Dataset 3. This is a sentence dataset, which facilitates evaluation of the false positive rates of our methods and the baselines. Its creation was inspired by the discrepancies observed between the Oxford dictionaries and the Wiki50 annotations, while checking the F1-scores of our algorithms during the tuning of the parameters. A set of 100 sentences was selected at random from the Wiki50 dataset [44] and distributed to eight volunteers. Note that if two or more sentences were included in a single quotation, they were counted as a single sentence. Even though the Wiki50 dataset was annotated, we found that it was missing several collocations and a few idioms when we did a spot check with the Oxford Dictionary of Collocations and the Oxford Dictionary of Idioms. So the volunteers were asked to manually annotate all the collocations and the idioms in the 100 sentences using these two resources. Each volunteer was given 25 sentences and each sentence was given to exactly two volunteers.

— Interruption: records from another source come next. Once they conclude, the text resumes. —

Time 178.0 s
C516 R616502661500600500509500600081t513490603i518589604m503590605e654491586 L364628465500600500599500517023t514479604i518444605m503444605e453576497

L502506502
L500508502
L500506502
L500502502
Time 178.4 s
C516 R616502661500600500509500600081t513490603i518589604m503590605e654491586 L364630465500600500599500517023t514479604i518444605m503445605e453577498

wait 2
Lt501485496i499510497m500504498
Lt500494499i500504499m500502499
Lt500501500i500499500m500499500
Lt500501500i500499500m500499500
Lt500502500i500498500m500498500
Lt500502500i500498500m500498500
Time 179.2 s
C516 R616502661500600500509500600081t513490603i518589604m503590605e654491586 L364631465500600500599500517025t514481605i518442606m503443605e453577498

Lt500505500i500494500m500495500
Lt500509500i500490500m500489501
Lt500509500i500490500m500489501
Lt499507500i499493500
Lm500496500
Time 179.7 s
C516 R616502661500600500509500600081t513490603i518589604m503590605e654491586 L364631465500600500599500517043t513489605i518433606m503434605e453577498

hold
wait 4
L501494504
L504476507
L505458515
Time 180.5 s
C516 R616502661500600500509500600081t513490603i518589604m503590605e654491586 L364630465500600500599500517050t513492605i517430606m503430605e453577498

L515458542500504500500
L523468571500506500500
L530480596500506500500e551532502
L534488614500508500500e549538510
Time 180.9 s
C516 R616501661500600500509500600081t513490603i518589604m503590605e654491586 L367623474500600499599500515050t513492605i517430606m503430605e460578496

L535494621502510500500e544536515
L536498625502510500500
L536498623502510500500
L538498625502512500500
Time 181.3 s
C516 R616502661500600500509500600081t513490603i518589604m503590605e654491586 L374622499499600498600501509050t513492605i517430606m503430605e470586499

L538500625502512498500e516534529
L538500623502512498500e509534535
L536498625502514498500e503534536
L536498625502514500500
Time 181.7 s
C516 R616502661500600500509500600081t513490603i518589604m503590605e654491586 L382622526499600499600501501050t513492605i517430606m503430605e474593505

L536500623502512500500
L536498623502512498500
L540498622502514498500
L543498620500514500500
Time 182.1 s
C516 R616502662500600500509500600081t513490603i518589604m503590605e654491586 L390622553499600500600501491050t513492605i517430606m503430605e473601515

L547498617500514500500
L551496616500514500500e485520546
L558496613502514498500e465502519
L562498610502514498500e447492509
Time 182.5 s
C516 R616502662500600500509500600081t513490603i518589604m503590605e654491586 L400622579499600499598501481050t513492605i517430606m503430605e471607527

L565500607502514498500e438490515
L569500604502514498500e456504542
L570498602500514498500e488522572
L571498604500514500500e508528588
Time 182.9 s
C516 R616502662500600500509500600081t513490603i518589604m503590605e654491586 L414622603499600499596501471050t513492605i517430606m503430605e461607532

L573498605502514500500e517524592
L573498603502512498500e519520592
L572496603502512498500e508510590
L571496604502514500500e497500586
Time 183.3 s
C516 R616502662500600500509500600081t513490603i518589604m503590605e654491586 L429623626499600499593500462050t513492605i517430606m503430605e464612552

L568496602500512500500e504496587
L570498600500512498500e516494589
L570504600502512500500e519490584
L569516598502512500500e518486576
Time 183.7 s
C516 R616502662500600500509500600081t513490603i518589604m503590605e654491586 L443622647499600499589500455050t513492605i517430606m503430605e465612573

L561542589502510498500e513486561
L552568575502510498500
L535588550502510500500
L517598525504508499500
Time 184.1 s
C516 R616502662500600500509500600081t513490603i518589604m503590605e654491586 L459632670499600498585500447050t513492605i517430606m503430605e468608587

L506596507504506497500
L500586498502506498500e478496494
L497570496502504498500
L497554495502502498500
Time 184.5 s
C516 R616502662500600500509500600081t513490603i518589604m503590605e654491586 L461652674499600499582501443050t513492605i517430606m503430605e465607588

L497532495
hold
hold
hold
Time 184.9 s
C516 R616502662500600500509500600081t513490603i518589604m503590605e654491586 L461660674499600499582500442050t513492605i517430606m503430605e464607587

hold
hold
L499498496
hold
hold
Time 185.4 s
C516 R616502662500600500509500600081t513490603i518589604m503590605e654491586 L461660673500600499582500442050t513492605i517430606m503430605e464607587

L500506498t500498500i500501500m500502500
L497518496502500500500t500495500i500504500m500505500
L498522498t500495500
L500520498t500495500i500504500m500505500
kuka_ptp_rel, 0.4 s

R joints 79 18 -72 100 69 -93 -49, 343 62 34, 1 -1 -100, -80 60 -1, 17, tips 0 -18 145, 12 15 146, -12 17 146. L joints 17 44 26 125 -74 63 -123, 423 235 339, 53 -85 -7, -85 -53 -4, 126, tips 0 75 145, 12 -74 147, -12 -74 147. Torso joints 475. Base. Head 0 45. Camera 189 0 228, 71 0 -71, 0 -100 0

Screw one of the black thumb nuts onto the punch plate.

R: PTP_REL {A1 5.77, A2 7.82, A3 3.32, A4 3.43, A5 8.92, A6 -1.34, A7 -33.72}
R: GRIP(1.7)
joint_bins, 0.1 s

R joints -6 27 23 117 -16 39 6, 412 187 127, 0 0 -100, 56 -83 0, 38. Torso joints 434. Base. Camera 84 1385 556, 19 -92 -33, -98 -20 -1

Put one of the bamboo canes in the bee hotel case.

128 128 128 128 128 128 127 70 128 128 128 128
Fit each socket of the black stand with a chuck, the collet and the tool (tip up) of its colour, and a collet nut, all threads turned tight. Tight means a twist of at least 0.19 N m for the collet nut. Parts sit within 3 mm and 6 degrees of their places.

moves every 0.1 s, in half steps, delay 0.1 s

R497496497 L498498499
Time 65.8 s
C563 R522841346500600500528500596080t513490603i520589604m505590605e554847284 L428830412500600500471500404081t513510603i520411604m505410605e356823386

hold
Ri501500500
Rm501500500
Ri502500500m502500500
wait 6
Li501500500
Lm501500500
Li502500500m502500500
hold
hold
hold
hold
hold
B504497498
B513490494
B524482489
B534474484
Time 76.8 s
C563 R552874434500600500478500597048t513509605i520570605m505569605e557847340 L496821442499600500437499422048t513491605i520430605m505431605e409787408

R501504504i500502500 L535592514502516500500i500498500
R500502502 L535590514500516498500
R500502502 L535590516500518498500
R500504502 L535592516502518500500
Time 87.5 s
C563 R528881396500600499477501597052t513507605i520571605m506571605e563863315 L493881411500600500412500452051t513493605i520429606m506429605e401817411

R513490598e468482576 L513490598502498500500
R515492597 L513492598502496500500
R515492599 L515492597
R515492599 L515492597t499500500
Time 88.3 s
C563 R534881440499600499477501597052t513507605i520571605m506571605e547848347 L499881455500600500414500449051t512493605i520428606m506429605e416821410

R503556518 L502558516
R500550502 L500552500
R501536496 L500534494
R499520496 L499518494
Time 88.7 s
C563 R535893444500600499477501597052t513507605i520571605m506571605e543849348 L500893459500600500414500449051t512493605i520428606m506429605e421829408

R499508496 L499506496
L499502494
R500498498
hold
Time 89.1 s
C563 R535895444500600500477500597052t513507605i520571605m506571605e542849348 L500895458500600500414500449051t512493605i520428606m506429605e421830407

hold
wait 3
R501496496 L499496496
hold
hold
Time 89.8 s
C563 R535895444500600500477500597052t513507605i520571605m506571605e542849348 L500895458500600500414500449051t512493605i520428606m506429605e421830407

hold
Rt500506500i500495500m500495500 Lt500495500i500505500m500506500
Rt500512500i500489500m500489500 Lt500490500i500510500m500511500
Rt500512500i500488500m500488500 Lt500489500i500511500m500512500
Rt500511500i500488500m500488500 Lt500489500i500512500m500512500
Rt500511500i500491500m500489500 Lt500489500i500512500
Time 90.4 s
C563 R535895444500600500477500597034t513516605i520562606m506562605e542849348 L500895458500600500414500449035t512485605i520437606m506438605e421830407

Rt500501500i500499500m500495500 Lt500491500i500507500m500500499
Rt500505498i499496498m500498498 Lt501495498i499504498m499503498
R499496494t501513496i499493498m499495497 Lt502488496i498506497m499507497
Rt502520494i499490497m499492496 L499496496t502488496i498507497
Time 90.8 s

The volunteers were given instructions on how to annotate since: (i) dictionaries contain abbreviations for generic pronouns such as sth for something or sb for somebody (ii) the verb forms can be different, e.g., dictionary may contain “make ones way” and sentence may contain “made his way” and (iii) there could be intervening words in the collocations.^{Footnote 3} After the volunteers completed the annotations, one of the co-authors resolved all the conflicts with dictionaries and also checked the phrases on which both volunteers agreed. Then, a different co-author went through all the sentences one more time looking carefully for false negatives and false positives. After this check, each volunteer was given feedback on the results and was asked to dispute the findings and find any remaining errors. This process ensured a final check of the results. After this final check, recall, precision and F1-score were calculated for each volunteer and the findings were compared with the Wiki50 dataset. We found that the Wiki50 annotators consistently annotated compound proper nouns and we do include these in our gold-standard collocations as well since we take the most general definition of collocation. Some examples of collocations identified by our process and not identified by the Wiki50 annotators include: “vowing to,” “ardent supporter” and “be elected.”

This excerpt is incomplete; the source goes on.